Transcriptic Will Do Free Lab Work For Y Combinator’s Biotech Startups

Transcriptic

Young biotech startups accepted into Y Combinator’s latest batch are going to get a leg up on research thanks to a partnership between YC and one of the batch’s older startups.

Founded three years ago, Transcriptic provides automated lab work to 60 organizations (both private and in academia). It’s raised about $6 million so far, allowing the team to grow to 18 members, including specialists in hardware and software, as well as the actual task of running tests in a lab environment.

Together they’ve built labs the size of shipping containers, which they call “work cells.” Transcriptic founder Max Hodak says that inside these work cells, the equipment necessary for “90% of lab workflows” is available to clients. Using a simple web interface, users piece together operations that the work cell then translates into an actual experiment using a robotic arm and programmable tools.

Transcriptic

In addition to all of the advantages that come with being in a Y Combinator class, Transcriptic is going to get some extra feedback in the form of work done for other biotech startups in its batch. Each of these fellow class members will receive $20,000 in credit for lab work done in Transcriptic work cells. The goal of the partnership is to do for YC’s young biotech companies what Amazon Web Services and its competitors have done for web- and app-based startups — significantly reduce the amount of capital that has to be spent on infrastructure to actually get things going.

There are a few limits to what can be done in Transcriptic’s labs. Hodak says they only allow experiments categorized as biosafety levels 1 and 2 by the CDC’s regulations, and users may not use their systems for the automation of drugs that will be ingested by humans nor for clinical trial data collection.

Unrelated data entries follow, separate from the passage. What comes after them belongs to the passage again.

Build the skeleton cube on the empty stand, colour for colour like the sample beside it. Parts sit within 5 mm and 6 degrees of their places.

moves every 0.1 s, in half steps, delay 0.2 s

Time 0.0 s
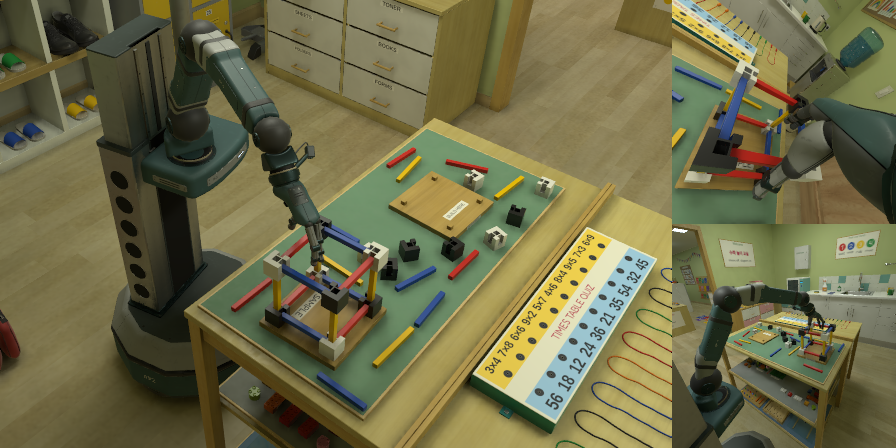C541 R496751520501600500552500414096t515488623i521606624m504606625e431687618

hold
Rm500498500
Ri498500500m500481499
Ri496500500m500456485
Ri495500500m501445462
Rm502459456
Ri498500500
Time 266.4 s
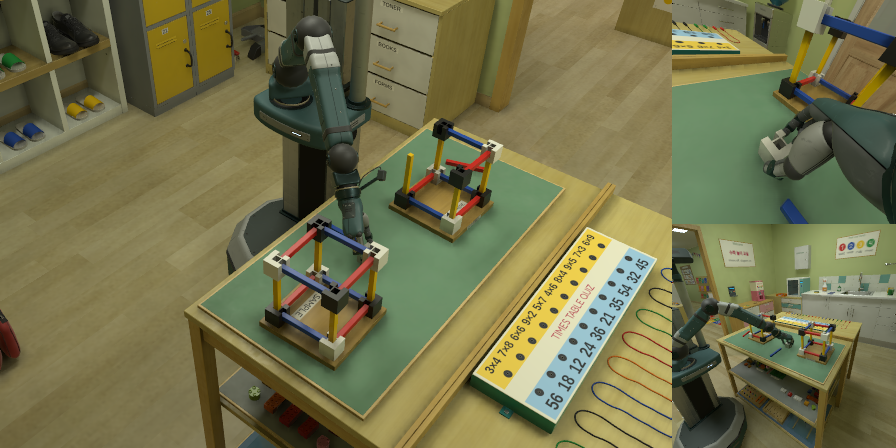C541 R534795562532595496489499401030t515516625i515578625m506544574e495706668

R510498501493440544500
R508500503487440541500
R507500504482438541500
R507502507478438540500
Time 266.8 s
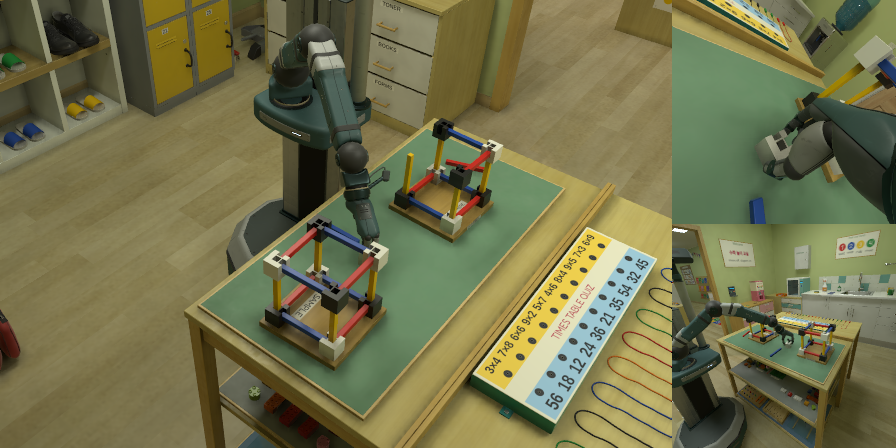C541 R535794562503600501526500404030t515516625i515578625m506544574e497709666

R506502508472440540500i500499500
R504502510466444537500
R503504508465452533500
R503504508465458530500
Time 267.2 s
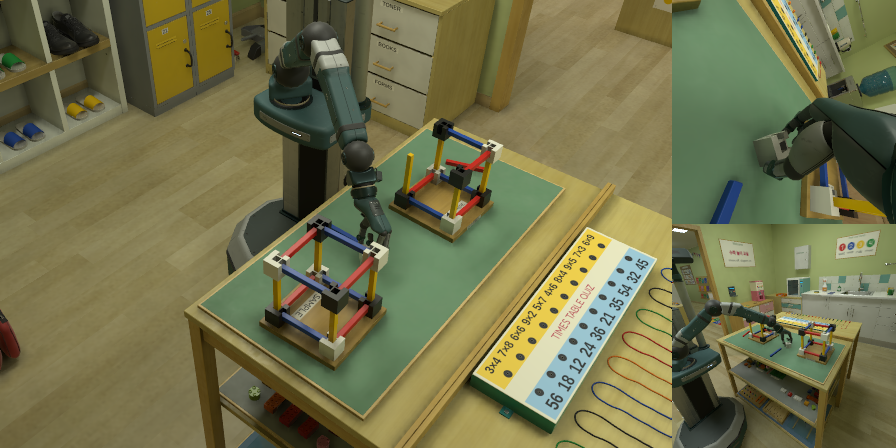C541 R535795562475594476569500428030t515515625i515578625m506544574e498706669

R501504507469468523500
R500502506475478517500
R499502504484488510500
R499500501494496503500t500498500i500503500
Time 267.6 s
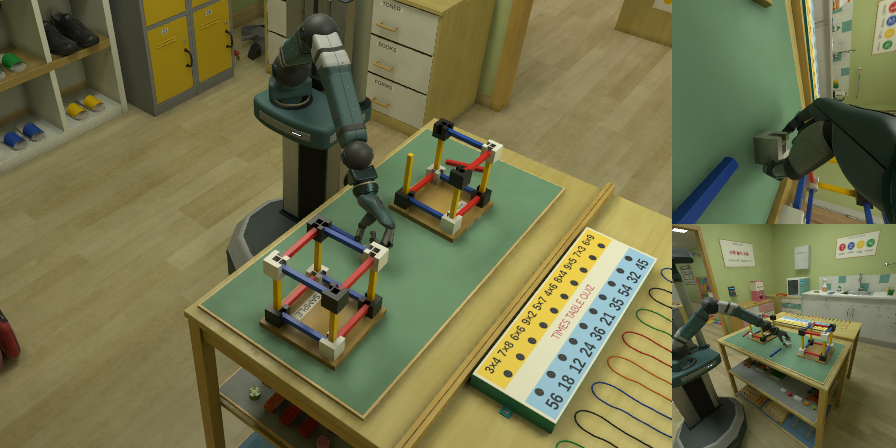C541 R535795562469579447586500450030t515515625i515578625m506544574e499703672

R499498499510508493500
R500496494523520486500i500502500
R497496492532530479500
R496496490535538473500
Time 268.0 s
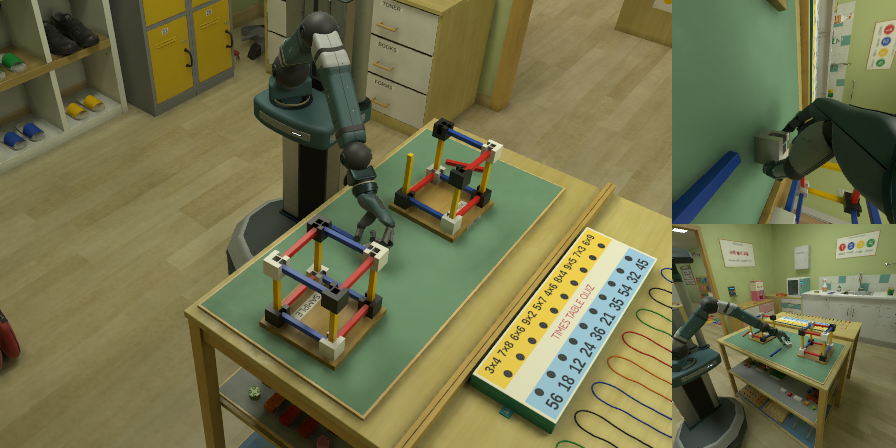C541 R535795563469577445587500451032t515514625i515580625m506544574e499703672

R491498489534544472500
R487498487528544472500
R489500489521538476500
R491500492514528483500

Beyond those limitations, the company’s work cells are capable of running any experiment that can be expressed in the web app’s commands. They’ve got two up and running at the moment, with another going online by the end of the month. According to Hodak, the company’s work cells have already helped a team of researchers at UC Davis win the 2014 International Genetically Engineered Machine competition.

They also operate at a lower cost than similar competing products, thanks in part to the fact that the company’s hardware team developed approximately half of the equipment in each work cell themselves, including the robotic arm used to move between tools as well as each cell’s refrigerated storage.